A damaged plastic ship filled with liquid ink floats in a pool of water. The Noah’s Ark can capsize at any time and spill out its contents. It’s only a matter of time before the water starts to change color. Heidrun Sandbichler thus reminds us of the fragility of existence as well as of the futility of collective agreements: a battered sign of hope that hardly has a chance of arriving safely on the other bank.
The targeted goal of the precarious Patera could be another work by Sandbichler: The New Colossus is a monumental text work with the sonnet by Emma Lazarus, whose verses welcome refugees to America – attached to the base of the Statue of Liberty, it serves literally and figuratively Sense as the foundation of a nation of immigrants. There, the history of Europe, shaped by refugee experiences, meets the present of a policy that openly violates human rights.
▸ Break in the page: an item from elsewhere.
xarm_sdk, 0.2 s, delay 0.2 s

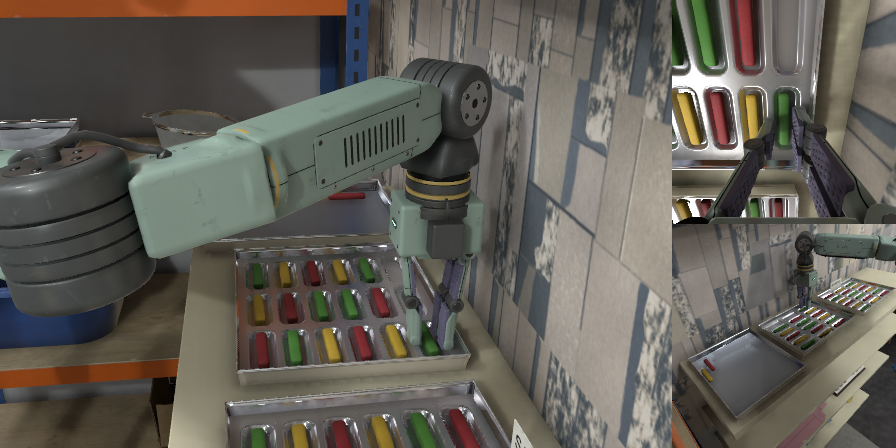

In recent decades, Heidrun Sandbichler has created a concentrated oeuvre that expresses the injuries of the individual as well as the collective wounds of society in a poetic and touching way. And yet her politically engaged work is always quiet. It hints, doesn’t shout, and stems from an aesthetic attitude that goes beyond bold statements. The works of Heidrun Sandbichler are formally reduced to a minimum, an essential means of expression is their material. For example, she often uses a special ink that, thick and dark, carries a moment of pause. The silence, the pain and the attention that the exploration of these works requires are equally represented there. The ink also refers to writing and thus to memory, a repository of knowledge that is not directly accessible and manifests itself as a hunch or shadow.
Sources and references to history bubble up from some of Sandbichler’s works and initiate transformation processes that lead radically into the present. Her preoccupation with the Villa Stuck as a total work of art inspired her to create a new work, which is based on Athanasius Kircher’s Mundus Subterraneus (Amsterdam 1665) with its volcanic flows in the earth’s interior. True to scale, the network of lakes and streams filled with liquid ink stands in space as a counterpart to the heavenly vault of the music salon. And when bronze molehills adorn Franz von Stuck’s harmoniously antique-style artist’s garden, we can now assume underground passages that declare the villa to be a Kafkaesque “building.”